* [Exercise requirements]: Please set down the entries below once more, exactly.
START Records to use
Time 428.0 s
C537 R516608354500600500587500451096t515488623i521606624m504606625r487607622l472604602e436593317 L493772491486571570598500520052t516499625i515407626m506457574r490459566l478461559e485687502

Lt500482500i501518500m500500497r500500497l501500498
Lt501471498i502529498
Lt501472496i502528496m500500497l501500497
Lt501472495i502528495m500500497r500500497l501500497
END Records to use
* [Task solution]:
Time 428.0 s
C537 R516608354500600500587500451096t515488623i521606624m504606625r487607622l472604602e436593317 L493772491486571570598500520052t516499625i515407626m506457574r490459566l478461559e485687502

Lt500482500i501518500m500500497r500500497l501500498
Lt501471498i502529498
Lt501472496i502528496m500500497l501500497
Lt501472495i502528495m500500497r500500497l501500497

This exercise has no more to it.